The next big congressional special election will take place in Arizona’s 8th district on April 24th, to fill the seat left by disgraced former GOP Rep. Trent Franks in the wake of several sexual harassment allegations. It’s normally considered a safely red seat, but as we’ve seen, this year, anything can happen.
In a closely contested primary, Democrats ultimately chose Dr. Hiral Tipirneni, an emergency room physician and cancer researcher who emigrated to the United States from India with her family when she was just three years old. As you might expect, she’s strong on issues like healthcare — she wants a public option for Medicare buy-in — and immigration, which is a hot point of contention in Arizona.
She overcame a strong grassroots campaign by local activist Brianna Westbrook, who was making a bid to become the first transgender member of Congress. Westbrook took in nearly 40% of the vote on a platform that included single-payer healthcare, and got a lot of traction both on the ground and on the internet during her campaign.
Instead of letting any lingering rivalry continue, Tipirneni and Westbrook are coming together in order to continue to build the Democratic momentum. Westbrook has endorsed Tipirneni and is working to get her elected. In turn, Westbrook has shifted her sights and is now running for State Senate in Legislative District 22, a campaign that Tipirneni has promised to back.
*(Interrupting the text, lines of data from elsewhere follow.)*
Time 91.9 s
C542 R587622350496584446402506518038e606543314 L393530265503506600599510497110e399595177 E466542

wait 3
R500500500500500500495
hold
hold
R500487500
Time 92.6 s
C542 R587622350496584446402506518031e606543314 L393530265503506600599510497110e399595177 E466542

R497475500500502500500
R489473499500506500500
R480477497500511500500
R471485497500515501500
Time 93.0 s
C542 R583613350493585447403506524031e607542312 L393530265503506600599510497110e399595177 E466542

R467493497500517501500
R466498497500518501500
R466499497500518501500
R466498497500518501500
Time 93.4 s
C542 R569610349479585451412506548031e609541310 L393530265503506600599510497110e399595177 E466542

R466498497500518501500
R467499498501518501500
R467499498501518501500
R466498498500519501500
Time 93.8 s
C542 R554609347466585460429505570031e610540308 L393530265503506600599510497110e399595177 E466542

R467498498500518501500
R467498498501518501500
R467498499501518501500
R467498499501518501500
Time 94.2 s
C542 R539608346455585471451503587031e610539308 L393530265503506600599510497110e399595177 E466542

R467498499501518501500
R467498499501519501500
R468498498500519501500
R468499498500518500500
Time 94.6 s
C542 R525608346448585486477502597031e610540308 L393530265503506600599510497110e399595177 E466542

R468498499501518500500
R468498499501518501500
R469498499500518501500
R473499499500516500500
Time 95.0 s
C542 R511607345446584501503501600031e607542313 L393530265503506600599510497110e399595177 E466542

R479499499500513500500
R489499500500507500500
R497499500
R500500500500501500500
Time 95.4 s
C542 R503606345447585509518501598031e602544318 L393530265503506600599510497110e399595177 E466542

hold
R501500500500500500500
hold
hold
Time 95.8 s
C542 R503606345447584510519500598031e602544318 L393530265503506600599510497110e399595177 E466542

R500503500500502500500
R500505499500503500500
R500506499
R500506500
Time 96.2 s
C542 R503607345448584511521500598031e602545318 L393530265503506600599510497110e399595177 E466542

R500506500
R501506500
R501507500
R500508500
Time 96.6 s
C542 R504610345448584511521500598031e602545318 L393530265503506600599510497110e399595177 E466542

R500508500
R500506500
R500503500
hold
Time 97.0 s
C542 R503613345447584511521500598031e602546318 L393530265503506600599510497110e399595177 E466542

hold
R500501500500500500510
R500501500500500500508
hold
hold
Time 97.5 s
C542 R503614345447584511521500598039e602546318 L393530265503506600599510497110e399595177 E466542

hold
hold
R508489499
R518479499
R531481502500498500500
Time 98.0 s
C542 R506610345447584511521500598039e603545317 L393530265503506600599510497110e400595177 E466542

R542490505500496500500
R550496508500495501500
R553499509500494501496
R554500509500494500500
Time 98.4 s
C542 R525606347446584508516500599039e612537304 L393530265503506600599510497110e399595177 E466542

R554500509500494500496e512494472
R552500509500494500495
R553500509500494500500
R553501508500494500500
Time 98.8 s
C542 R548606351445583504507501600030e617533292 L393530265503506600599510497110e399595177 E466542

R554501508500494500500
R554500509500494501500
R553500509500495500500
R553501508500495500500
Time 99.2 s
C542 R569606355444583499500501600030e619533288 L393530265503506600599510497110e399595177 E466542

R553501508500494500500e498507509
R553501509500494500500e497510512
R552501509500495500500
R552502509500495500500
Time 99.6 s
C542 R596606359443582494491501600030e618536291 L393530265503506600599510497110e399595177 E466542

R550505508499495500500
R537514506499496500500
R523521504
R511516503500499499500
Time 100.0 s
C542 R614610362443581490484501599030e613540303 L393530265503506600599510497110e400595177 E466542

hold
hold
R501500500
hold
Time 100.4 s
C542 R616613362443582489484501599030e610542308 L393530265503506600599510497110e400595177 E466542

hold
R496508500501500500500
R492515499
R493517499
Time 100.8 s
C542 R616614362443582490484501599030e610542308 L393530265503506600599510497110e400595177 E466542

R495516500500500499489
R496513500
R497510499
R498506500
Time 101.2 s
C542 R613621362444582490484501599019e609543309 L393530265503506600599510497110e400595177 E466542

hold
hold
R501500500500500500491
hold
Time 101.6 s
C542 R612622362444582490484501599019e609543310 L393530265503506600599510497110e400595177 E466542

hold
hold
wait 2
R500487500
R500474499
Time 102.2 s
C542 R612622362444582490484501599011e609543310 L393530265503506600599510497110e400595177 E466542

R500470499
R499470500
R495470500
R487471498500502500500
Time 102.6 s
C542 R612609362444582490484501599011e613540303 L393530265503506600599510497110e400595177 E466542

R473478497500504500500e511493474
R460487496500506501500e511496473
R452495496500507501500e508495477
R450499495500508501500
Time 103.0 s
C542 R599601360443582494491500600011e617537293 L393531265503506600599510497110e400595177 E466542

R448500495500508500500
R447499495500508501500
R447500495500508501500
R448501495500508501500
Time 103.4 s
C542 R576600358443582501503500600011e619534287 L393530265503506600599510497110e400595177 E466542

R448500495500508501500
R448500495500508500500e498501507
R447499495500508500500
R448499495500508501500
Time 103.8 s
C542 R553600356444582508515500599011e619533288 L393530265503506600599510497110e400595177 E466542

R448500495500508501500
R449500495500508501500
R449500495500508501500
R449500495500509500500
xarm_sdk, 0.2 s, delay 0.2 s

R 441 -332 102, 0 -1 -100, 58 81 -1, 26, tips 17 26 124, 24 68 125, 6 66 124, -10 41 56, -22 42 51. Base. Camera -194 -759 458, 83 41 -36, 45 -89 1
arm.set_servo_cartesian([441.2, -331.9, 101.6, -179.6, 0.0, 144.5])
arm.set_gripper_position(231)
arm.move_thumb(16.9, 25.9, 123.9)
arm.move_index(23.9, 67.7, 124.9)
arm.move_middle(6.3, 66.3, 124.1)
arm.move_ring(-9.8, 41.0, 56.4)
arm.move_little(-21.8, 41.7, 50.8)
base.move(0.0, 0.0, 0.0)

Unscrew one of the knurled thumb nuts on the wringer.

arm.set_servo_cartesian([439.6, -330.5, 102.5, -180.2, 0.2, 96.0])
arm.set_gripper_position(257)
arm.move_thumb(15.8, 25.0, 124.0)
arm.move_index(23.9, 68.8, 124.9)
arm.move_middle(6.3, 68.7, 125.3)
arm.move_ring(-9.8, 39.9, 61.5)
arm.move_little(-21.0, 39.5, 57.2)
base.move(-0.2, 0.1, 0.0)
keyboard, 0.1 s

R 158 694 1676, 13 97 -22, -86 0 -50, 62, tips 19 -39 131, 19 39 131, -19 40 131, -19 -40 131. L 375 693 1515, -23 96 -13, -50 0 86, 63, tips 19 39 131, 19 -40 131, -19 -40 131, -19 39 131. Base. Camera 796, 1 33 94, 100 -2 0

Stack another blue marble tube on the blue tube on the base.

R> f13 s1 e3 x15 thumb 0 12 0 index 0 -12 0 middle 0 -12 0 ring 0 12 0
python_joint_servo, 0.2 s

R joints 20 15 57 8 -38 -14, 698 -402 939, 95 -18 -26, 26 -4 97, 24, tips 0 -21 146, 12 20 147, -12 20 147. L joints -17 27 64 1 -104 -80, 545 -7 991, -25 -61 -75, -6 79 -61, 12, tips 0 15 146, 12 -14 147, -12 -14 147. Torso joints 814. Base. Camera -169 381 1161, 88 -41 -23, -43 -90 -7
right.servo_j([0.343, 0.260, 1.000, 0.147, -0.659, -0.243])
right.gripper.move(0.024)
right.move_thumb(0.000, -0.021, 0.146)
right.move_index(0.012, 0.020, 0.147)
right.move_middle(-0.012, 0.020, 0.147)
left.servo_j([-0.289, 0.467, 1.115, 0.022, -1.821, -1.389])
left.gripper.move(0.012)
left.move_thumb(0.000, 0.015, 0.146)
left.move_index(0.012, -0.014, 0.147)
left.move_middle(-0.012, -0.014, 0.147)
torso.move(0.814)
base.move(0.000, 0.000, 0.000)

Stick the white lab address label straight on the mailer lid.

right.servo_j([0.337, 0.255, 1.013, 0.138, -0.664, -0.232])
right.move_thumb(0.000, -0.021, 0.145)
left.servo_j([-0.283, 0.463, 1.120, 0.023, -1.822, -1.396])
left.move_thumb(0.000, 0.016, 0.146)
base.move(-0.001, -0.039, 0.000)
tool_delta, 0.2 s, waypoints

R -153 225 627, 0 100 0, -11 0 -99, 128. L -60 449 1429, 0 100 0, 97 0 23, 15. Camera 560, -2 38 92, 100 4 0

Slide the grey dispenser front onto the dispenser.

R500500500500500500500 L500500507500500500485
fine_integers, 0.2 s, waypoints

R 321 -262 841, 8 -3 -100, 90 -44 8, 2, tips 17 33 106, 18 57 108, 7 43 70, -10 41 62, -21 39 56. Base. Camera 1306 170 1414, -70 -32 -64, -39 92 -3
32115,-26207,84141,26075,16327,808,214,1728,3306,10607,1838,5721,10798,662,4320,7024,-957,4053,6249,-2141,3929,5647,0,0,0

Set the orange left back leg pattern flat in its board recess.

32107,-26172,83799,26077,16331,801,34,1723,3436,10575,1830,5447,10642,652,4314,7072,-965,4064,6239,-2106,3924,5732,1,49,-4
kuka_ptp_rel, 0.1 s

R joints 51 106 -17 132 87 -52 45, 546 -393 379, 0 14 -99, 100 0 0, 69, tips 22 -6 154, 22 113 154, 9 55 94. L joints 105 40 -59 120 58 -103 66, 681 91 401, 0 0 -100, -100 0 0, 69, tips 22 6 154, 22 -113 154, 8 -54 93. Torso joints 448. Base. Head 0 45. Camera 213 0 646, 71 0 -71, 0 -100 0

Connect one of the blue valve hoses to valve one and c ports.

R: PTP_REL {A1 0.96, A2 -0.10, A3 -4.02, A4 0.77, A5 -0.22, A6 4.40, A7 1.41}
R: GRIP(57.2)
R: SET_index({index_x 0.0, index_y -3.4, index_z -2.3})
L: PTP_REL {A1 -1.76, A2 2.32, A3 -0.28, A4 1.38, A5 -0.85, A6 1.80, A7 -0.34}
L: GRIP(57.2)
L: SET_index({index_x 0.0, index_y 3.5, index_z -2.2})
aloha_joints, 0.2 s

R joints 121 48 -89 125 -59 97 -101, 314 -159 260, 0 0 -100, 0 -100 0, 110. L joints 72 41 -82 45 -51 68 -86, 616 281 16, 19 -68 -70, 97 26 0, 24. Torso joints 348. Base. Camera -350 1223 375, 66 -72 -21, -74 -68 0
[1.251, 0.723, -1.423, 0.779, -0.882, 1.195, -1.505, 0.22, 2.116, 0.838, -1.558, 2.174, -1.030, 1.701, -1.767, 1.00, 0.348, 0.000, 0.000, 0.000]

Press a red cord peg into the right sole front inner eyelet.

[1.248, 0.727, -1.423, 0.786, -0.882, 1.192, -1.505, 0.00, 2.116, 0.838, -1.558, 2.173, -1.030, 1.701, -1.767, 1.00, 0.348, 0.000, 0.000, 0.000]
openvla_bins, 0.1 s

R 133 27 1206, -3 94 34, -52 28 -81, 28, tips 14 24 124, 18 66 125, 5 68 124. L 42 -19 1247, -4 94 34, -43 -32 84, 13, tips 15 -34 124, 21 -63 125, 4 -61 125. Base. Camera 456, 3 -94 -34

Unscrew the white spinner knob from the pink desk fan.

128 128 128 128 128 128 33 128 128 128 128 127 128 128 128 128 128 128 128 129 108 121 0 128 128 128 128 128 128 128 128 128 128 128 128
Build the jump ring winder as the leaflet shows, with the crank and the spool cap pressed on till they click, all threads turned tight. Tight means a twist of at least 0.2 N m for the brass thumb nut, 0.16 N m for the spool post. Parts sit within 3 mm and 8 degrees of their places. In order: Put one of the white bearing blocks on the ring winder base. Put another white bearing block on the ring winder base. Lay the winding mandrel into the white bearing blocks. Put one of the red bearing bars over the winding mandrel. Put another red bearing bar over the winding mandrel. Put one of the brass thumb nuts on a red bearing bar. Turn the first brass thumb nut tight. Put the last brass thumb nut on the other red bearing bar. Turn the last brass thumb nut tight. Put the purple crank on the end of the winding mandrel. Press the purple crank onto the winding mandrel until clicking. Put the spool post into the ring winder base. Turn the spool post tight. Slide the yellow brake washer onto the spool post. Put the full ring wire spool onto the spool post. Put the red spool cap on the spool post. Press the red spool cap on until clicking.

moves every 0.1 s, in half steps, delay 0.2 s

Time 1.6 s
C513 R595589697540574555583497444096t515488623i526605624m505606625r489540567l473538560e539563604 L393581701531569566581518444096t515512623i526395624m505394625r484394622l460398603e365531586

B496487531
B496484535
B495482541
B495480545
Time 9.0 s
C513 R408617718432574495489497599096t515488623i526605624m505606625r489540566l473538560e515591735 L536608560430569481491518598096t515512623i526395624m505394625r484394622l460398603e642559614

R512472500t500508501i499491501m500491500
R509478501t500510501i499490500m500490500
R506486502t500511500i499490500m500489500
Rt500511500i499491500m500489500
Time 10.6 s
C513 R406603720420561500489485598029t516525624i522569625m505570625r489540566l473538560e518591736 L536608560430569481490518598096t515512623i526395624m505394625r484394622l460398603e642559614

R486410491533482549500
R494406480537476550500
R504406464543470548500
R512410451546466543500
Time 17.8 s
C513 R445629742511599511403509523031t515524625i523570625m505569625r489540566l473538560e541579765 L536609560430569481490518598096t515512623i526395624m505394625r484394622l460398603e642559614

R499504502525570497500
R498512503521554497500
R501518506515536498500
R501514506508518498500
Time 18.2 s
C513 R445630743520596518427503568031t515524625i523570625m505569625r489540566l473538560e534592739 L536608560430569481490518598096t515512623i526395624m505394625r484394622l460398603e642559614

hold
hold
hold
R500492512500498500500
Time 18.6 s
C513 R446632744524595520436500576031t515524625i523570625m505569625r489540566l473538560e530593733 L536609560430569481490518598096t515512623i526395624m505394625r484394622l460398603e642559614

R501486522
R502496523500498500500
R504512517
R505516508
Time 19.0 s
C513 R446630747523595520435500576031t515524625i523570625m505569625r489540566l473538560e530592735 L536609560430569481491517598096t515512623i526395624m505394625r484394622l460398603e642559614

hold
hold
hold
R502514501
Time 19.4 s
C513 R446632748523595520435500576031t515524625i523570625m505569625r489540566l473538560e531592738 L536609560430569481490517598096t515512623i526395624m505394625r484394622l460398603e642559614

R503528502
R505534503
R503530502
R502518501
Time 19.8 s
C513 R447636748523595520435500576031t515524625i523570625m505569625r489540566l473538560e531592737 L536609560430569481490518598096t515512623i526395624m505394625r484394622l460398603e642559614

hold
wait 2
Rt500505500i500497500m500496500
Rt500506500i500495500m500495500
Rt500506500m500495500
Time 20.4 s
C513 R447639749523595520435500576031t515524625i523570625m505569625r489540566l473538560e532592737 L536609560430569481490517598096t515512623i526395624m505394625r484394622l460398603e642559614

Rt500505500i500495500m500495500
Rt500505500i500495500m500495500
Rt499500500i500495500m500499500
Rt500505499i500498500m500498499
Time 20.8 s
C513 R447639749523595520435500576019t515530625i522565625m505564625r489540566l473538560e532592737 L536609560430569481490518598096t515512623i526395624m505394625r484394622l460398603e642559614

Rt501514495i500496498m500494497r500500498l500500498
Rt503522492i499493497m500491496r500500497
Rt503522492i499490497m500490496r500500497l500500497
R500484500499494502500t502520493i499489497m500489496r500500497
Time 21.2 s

Here’s a nice, uplifting look at Tipirneni’s campaign:
We should note the Republican that Tipirneni is facing is… well, she doesn’t seem all that kind. In a recent debate, Debbie Lesko just regurgitated bad GOP talking points, suggesting “free healthcare” was fiscally irresponsible and backing the construction of Trump’s Wall. She’d be another far-right drone for the extremist Republican Party, a warm body with a cold heart.
Tipirneni and Westbrook’s alliance is more than just a nice story about two women coming together to help one another (though that’s a crucial element). Local Democrats are energized and actively working to build the party in Arizona, which has trended red but has the demographics to turn blue.